论坛首页 编程语言技术论坛

云风manualgc源码注解

浏览 3383 次
精华帖 (0) :: 良好帖 (0) :: 新手帖 (0) :: 隐藏帖 (0)
作者 正文
   发表时间:2009-04-03  
C
这是08年8月的老东西了,当时把云风的manualgc的源码打印出来,没事找时间看看,把自己的理解或注解随手写在源码旁边。今天贴这里以此与各位研究过云风GC的朋友交流。不论如何研究这个gc对我这个长期使用java的programmer来说收获良多。
/*
* Copyright (c) 2008 ,
* Cloud Wu . All rights reserved.
*
* http://www.codingnow.com
*
* Use, modification and distribution are subject to the "New BSD License"
* as listed at <url: http://www.opensource.org/licenses/bsd-license.php >.
*/

#include "gc.h"
#include <stdio.h>
#include <stdlib.h>
#include <string.h>
#include <assert.h>

#ifdef _MSC_VER
#define bool int
#define true 1
#define false 0
typedef int intptr_t;
#else
#include <stdbool.h>
#include <stdint.h>
#endif
#define my_malloc malloc
#define my_free free
#define my_realloc realloc

#define CACHE_BITS 10

struct link {
int number;        该link的children数量
int children[1];
};

struct node {
int mark;     标记值,用于垃圾回收
union {
struct {
void * mem;     该node所指向的内存块
struct link *children;     该node的link关系
void (*finalizer)(void *);
} n;

struct {
intptr_t mem;
struct link *children;
intptr_t weak;
} c;
    在这里通过union把n与c描述的同一种事物解释成两种不同的东西

int free;     记录下个free node在pool中的句柄位置
} u;
};

/* stack data
+----------+
0 | level 0 | ----> level 0 / root ( node pack )
1 | level 1 | --+-> level 1 ( 1 node ref + node pack )
2 | node ref | <-bottom --+
3 | 2 (lv.2) |
4 | node ref | --+-> level 2 ( 3 node ref )
5 | node ref | |
6 | node ref | --+
7 | 4 (lv.3) | <-current
8 | node ref | --+-> level 3 ( 2 node ref )
9 | node ref | --+
10| nil | <-top
11| nil |
+----------+
*/

union stack_node {
int stack;     堆栈挂接点所引用的pool中的句柄
int number;     距上一个堆栈调挂接点的偏移量
int handle;     句柄,pool中的句柄位置
};

struct stack {
union stack_node *data;
int top;
int bottom;
int current;
};

top代表栈顶,data[top]指向nil或者无效值;

bottom代表当前stack frame的栈底。
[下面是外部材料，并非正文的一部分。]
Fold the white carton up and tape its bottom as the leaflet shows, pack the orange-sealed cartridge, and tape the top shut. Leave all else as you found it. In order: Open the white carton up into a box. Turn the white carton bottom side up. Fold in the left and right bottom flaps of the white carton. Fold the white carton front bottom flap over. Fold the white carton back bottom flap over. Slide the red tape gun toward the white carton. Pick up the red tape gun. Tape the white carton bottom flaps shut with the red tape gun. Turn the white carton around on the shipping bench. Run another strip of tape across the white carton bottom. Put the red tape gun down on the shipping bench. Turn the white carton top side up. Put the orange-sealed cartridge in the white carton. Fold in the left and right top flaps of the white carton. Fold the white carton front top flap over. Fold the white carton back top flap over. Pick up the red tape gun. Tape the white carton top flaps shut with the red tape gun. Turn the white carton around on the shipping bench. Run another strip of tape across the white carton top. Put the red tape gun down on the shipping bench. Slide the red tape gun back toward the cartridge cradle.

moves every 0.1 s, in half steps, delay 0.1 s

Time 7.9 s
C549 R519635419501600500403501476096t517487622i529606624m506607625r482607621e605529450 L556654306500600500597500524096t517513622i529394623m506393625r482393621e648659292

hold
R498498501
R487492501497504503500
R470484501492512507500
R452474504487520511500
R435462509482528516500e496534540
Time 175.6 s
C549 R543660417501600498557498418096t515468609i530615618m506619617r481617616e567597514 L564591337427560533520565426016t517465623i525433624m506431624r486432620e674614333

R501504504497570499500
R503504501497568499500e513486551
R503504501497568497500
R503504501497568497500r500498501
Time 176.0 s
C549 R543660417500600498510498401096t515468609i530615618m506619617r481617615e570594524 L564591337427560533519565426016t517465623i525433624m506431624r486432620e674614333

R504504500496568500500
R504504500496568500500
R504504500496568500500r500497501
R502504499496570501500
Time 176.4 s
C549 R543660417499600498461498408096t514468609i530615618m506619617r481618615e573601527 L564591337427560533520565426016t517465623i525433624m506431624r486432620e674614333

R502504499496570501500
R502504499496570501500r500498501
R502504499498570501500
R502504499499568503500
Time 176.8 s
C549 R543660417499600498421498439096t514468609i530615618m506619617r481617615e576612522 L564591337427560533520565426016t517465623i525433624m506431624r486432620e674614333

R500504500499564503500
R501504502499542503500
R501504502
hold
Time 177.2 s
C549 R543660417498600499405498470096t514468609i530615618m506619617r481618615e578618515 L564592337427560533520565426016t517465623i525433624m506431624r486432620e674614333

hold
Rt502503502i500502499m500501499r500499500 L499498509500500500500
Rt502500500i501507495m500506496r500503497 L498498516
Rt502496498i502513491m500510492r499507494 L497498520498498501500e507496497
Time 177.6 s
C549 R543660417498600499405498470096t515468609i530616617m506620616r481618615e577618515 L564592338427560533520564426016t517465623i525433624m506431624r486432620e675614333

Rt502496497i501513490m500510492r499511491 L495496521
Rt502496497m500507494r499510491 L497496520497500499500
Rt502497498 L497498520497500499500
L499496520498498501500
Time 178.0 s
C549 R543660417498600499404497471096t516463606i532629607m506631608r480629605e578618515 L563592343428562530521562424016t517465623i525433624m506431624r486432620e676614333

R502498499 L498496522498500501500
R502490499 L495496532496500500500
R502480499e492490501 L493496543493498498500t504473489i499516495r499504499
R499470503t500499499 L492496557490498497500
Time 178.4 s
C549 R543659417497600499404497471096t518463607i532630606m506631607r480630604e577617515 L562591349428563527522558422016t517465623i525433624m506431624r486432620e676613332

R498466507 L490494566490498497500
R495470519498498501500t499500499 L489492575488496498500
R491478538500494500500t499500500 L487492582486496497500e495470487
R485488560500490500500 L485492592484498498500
data[bottom-1].stack指向当前stack frame的堆栈挂接点;而如果存在的话data[bottom-2].stack指向上一级堆栈挂接点,并且两者直接必然存在link;stack frame是由gc_enter创建的;

当current>bottom时,data[current].number代表当前堆栈挂接点据上一个堆栈挂接点的偏移量,而当current<bottom时,data[current].stack同data[bottom-1].stack。


struct hash_node {
int id;     pool中的句柄
struct hash_node *next;     表示下一个hash node,用于当hashcode冲突时,将具有相同hashcode的node形成一个链表,一旦hashcode冲突就执行线性查找。
};

struct hash_map {
struct hash_node **table;
int size;     hashmap的大小
struct hash_node *free;     分配出来的hash_node经map_erase释放的后加入free链表以备重用
int number;     当前hashmap的使用数目
};

在这个hashmap的实现中并没有显示使用装载因子,默认装载因子为1,即完全使用晚所有的hashnode后再扩展大小。

#define CACHE_SIZE (1<<CACHE_BITS)

struct cache_node {
int parent;
int child;
};

static struct {
struct node *pool;
int size;     pool的大小
int free;     第一个free node的句柄
int mark;     当前gc的标识值
bool cache_dirty;
struct stack stack;
struct hash_map map;     加速访问pool,将无论地址映射成为pool中的句柄
struct cache_node cache[CACHE_SIZE];     缓存link关系
} E;

#define WEAK_CONTAINER -1
#define FREED_POINTER -1
#define CACHE_PARENT_BITS (CACHE_BITS/3)
#define CACHE_CHILD_BITS (CACHE_BITS-CACHE_PARENT_BITS)
#define CACHE_PARENT_MASK ((1<<CACHE_PARENT_BITS) -1 )
#define CACHE_CHILD_MASK ((1<<CACHE_CHILD_BITS) -1 )
#define UNSET_MASK 0x80000000
#define UNSET_MASK_BIT(a) ((unsigned)(a)>>31)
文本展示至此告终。